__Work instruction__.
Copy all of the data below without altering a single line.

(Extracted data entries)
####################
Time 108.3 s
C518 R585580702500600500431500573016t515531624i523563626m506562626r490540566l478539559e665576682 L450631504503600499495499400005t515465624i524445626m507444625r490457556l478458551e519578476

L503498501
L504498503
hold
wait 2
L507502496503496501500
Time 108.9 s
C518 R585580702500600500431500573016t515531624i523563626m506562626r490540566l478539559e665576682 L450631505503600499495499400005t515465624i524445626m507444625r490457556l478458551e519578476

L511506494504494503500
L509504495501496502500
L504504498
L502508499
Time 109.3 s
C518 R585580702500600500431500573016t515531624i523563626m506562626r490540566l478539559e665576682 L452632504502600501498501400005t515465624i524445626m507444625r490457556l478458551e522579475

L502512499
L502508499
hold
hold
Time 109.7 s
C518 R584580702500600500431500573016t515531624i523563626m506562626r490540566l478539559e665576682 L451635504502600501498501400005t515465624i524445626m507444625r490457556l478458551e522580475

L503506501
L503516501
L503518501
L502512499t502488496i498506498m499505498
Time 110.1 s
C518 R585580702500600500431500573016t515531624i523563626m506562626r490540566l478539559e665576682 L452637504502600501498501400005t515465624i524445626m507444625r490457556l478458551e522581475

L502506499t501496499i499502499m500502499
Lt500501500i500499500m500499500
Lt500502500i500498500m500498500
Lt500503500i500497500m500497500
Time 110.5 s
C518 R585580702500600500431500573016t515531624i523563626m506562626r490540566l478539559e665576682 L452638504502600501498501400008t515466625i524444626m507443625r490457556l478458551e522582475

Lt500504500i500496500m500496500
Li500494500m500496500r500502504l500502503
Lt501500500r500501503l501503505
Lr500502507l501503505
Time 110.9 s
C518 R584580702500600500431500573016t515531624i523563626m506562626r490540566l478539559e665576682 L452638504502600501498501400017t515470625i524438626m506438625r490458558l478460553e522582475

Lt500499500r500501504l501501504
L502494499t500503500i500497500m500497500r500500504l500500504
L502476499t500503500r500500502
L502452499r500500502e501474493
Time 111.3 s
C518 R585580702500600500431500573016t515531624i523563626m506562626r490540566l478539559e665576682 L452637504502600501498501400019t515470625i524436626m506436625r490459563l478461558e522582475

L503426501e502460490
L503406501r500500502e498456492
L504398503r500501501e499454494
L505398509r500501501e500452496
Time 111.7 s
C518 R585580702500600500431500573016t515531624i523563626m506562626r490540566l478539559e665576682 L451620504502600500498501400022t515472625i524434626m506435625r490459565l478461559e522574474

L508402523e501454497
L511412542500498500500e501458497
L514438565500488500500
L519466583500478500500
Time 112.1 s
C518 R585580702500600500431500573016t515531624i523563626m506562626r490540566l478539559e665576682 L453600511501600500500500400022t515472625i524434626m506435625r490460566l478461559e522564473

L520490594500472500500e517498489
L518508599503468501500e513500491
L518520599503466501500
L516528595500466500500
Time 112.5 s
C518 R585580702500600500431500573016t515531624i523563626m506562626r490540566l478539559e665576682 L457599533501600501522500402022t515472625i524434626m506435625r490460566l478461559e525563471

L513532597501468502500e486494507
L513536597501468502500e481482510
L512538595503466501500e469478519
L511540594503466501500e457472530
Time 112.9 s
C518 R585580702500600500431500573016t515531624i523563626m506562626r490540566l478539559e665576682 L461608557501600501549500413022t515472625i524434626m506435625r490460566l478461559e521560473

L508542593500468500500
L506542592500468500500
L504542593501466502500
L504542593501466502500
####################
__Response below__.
Time 108.3 s
C518 R585580702500600500431500573016t515531624i523563626m506562626r490540566l478539559e665576682 L450631504503600499495499400005t515465624i524445626m507444625r490457556l478458551e519578476

L503498501
L504498503
hold
wait 2
L507502496503496501500
Time 108.9 s
C518 R585580702500600500431500573016t515531624i523563626m506562626r490540566l478539559e665576682 L450631505503600499495499400005t515465624i524445626m507444625r490457556l478458551e519578476

L511506494504494503500
L509504495501496502500
L504504498
L502508499
Time 109.3 s
C518 R585580702500600500431500573016t515531624i523563626m506562626r490540566l478539559e665576682 L452632504502600501498501400005t515465624i524445626m507444625r490457556l478458551e522579475

L502512499
L502508499
hold
hold
Time 109.7 s
C518 R584580702500600500431500573016t515531624i523563626m506562626r490540566l478539559e665576682 L451635504502600501498501400005t515465624i524445626m507444625r490457556l478458551e522580475

L503506501
L503516501
L503518501
L502512499t502488496i498506498m499505498
Time 110.1 s
C518 R585580702500600500431500573016t515531624i523563626m506562626r490540566l478539559e665576682 L452637504502600501498501400005t515465624i524445626m507444625r490457556l478458551e522581475

L502506499t501496499i499502499m500502499
Lt500501500i500499500m500499500
Lt500502500i500498500m500498500
Lt500503500i500497500m500497500
Time 110.5 s
C518 R585580702500600500431500573016t515531624i523563626m506562626r490540566l478539559e665576682 L452638504502600501498501400008t515466625i524444626m507443625r490457556l478458551e522582475

Lt500504500i500496500m500496500
Li500494500m500496500r500502504l500502503
Lt501500500r500501503l501503505
Lr500502507l501503505
Time 110.9 s
C518 R584580702500600500431500573016t515531624i523563626m506562626r490540566l478539559e665576682 L452638504502600501498501400017t515470625i524438626m506438625r490458558l478460553e522582475

Lt500499500r500501504l501501504
L502494499t500503500i500497500m500497500r500500504l500500504
L502476499t500503500r500500502
L502452499r500500502e501474493
Time 111.3 s
C518 R585580702500600500431500573016t515531624i523563626m506562626r490540566l478539559e665576682 L452637504502600501498501400019t515470625i524436626m506436625r490459563l478461558e522582475

L503426501e502460490
L503406501r500500502e498456492
L504398503r500501501e499454494
L505398509r500501501e500452496
Time 111.7 s
C518 R585580702500600500431500573016t515531624i523563626m506562626r490540566l478539559e665576682 L451620504502600500498501400022t515472625i524434626m506435625r490459565l478461559e522574474

L508402523e501454497
L511412542500498500500e501458497
L514438565500488500500
L519466583500478500500
Time 112.1 s
C518 R585580702500600500431500573016t515531624i523563626m506562626r490540566l478539559e665576682 L453600511501600500500500400022t515472625i524434626m506435625r490460566l478461559e522564473

L520490594500472500500e517498489
L518508599503468501500e513500491
L518520599503466501500
L516528595500466500500
Time 112.5 s
C518 R585580702500600500431500573016t515531624i523563626m506562626r490540566l478539559e665576682 L457599533501600501522500402022t515472625i524434626m506435625r490460566l478461559e525563471

L513532597501468502500e486494507
L513536597501468502500e481482510
L512538595503466501500e469478519
L511540594503466501500e457472530
Time 112.9 s
C518 R585580702500600500431500573016t515531624i523563626m506562626r490540566l478539559e665576682 L461608557501600501549500413022t515472625i524434626m506435625r490460566l478461559e521560473

L508542593500468500500
L506542592500468500500
L504542593501466502500
L504542593501466502500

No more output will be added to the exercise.